From   Afif Naeem <>
To   <>
Subject   RE: st: using post stratification weights
Date   Tue, 14 Feb 2012 11:37:19 -0500

> Date: Mon, 13 Feb 2012 12:52:08 -0500
> Subject: Re: st: using post stratification weights
> From:
> To:
> On Mon, Feb 13, 2012 at 11:36 AM, Afif Naeem <> wrote:
> > The survey code-book does not provide much information with regards to design-stratification. But they do tell me that they used some combination of random digit dialing (RDD) sampling and address-based sampling (ABS) methodology. I have a feeling that they did not used design-stratification for sampling purposes.
> If they obtained a part of the sample from RDD frame, and another part
> from ABS frame, then these are two independent strata, and should be
> accounted as such. You'd have to continue clarifying this.

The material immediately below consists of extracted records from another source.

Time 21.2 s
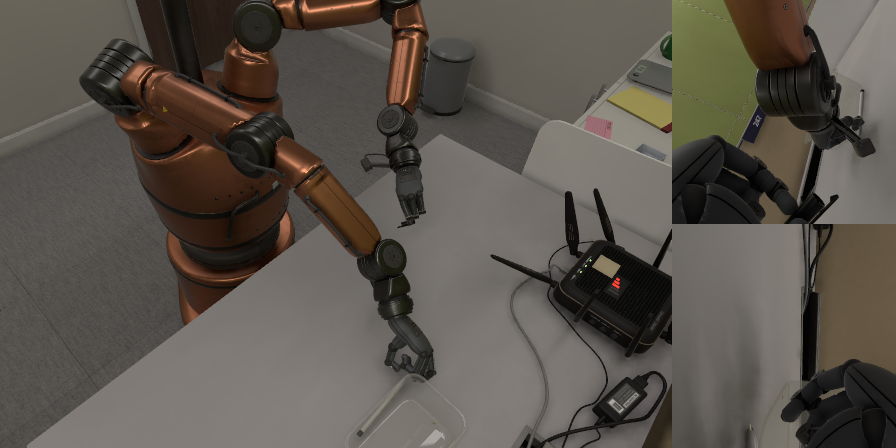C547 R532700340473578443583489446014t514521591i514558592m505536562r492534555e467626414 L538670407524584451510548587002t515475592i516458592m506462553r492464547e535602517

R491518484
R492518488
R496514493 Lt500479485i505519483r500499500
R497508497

I guess the sampling in completely random with RDD and ABS. In that case, do I still need to define/take care of the two strata arising from RDD and ABS?

> > My main concern is the low response/completion rate of the survey i.e. 62.5% of respondents do actually complete the survey. Would using the post-stratification (i.e. Raking) weights without mentioning any post-strata correct for any bias that may arise due to low response rate? And where/how would the variable used (mentioned below) used in the Raking process would come into play? (assuming if the do come into play)
> If the response is MAR with the variables determining non-response
> used in the non-response model that led to the post-stratification
> adjustments (i.e., age, gender, etc.), then you will be fine. But this
> is a strong assumption to make.

Can you please elucidate on this point further more. Plus what does MAR stand for?

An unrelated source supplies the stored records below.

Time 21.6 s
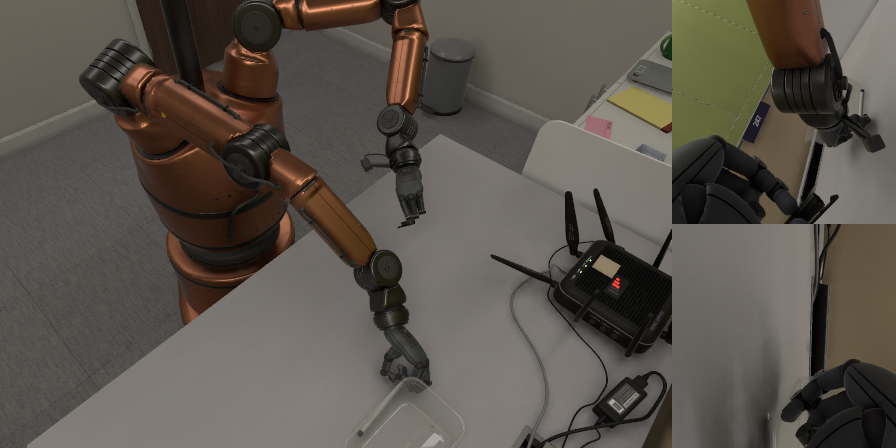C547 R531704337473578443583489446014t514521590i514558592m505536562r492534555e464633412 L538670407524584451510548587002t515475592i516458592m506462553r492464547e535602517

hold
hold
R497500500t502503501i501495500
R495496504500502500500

> > Moreover, the post-stratification weight variable provided in the data set ranges from a value of 0.13 to 5.6, with a mean value of 1.000075. As far as I understand, pweight is the inverse of sampling fraction and hence should be greater than (or equal to) 1. Do I need to worry about it or STATA will adjust for it?
> Stata will not make any guesses; if you specified these weights, Stata
> will use them, and does not care whether they sum up to the total
> population size (as they should) or to the sample size (which is a
> shortcut for SAS or SPSS that can't do things otherwise). It is up to
> the analyst to specify the weights appropriately and interpret the
> results. If you don't need to estimate the population totals (total
> income; total # of events; etc.), then you can get along with these
> weights.

So how should I specify the weights appropriately? Do I have to modify the weights given in the data set?

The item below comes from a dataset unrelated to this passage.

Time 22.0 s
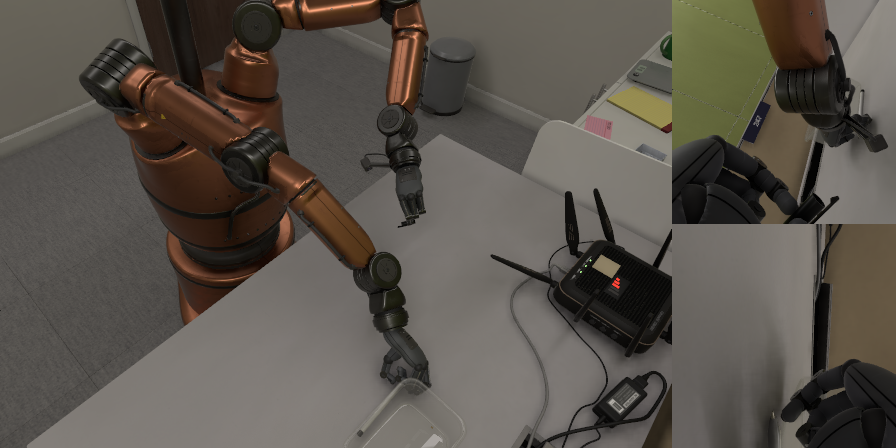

> > Lastly, how precise it is to use post-stratification weights in Bivariate Logit Model. My results completely flip-over and loose statistical significance when I use weights in the model using survey commands. Signs and statistical significance can not be justified on the basis of any (economic) theory. However, when I dont use weights, the results come out as expected. I wonder if I am doing something wrong here. Can the use of weights change the parameter estimates and average marginal effects to such an extent?
> -svy postestimation- command provide design effects, i.e., the ratio
> of variances of design-based estimates vs. SRS estimates. I wouldn't
> be surprised if your poststratification has actually increased the
> variances quite a bit. Unfortunately, that's the price you have to pay
> to get design-consistent estimates.

Increase in variance of the estimates makes sense. But 6 out of 14 independent variables change sign when I use weights in my Logit model. Is hat something unheard of and am I doing something wrong here?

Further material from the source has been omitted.